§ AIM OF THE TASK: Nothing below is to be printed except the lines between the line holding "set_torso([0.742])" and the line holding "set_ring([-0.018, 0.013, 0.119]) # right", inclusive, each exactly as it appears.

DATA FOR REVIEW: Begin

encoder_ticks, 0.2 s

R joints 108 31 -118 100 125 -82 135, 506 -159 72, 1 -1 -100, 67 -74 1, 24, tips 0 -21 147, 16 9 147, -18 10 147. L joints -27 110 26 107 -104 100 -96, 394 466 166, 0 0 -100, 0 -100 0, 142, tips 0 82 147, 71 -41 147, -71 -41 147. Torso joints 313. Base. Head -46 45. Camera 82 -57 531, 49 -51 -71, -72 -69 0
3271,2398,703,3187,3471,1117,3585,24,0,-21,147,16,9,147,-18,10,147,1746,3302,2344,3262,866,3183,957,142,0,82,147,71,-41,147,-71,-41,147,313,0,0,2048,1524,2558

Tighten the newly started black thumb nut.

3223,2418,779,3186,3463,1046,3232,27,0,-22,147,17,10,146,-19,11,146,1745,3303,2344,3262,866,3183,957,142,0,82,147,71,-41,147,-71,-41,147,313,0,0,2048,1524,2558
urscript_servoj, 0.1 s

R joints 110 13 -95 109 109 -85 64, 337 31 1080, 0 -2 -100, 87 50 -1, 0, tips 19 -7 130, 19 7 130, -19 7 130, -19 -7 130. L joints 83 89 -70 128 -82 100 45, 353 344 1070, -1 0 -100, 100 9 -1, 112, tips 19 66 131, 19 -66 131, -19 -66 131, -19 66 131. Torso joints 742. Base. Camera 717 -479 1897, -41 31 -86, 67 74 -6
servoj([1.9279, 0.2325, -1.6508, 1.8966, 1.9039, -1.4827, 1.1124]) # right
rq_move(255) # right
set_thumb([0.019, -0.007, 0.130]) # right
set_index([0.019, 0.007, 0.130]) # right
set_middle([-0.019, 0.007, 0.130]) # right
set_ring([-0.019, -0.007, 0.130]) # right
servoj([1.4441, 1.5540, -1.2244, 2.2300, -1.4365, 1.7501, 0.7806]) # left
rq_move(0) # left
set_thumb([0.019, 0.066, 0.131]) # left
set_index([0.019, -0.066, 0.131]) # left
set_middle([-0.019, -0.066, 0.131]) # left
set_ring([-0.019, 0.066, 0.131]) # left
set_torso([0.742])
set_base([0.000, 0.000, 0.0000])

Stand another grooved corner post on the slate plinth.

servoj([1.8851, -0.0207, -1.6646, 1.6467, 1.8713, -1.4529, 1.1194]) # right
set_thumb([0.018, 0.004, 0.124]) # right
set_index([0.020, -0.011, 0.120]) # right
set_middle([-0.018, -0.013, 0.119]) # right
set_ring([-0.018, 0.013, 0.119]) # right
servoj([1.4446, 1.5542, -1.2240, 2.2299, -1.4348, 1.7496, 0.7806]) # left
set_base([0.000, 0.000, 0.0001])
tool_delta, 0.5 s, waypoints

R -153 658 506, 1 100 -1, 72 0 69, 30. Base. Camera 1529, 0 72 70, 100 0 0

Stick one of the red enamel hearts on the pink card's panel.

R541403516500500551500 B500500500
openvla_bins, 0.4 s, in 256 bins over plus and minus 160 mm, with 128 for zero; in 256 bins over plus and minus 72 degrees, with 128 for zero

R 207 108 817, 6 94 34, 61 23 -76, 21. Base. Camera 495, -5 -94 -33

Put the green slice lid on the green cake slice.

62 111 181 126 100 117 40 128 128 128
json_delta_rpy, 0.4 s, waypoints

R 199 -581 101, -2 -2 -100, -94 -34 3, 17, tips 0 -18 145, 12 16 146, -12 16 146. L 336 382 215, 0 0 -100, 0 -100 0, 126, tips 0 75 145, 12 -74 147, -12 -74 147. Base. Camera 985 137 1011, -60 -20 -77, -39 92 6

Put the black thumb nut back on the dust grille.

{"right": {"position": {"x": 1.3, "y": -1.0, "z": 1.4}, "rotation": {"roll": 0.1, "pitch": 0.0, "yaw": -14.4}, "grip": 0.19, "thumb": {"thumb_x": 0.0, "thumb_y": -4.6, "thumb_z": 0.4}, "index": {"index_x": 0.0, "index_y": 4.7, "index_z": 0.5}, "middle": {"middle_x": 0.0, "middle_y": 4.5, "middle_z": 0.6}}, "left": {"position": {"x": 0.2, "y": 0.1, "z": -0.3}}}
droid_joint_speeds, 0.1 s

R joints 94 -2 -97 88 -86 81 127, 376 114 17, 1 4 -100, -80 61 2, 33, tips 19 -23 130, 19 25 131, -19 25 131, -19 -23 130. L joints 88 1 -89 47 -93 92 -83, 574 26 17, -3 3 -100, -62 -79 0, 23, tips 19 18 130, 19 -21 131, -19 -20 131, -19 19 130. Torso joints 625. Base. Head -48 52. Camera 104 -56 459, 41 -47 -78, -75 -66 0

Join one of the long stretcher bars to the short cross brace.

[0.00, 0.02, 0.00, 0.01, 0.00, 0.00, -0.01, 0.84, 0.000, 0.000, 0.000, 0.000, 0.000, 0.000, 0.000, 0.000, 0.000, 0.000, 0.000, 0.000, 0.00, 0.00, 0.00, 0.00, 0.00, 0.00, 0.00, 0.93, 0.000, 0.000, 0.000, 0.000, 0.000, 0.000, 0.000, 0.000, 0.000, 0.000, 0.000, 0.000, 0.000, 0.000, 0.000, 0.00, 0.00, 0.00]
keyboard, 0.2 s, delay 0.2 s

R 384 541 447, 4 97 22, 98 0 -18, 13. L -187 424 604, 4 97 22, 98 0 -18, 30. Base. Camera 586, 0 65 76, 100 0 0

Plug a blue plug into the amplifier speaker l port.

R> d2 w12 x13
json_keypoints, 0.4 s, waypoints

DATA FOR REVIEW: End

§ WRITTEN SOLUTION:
set_torso([0.742])
set_base([0.000, 0.000, 0.0000])

Stand another grooved corner post on the slate plinth.

servoj([1.8851, -0.0207, -1.6646, 1.6467, 1.8713, -1.4529, 1.1194]) # right
set_thumb([0.018, 0.004, 0.124]) # right
set_index([0.020, -0.011, 0.120]) # right
set_middle([-0.018, -0.013, 0.119]) # right
set_ring([-0.018, 0.013, 0.119]) # right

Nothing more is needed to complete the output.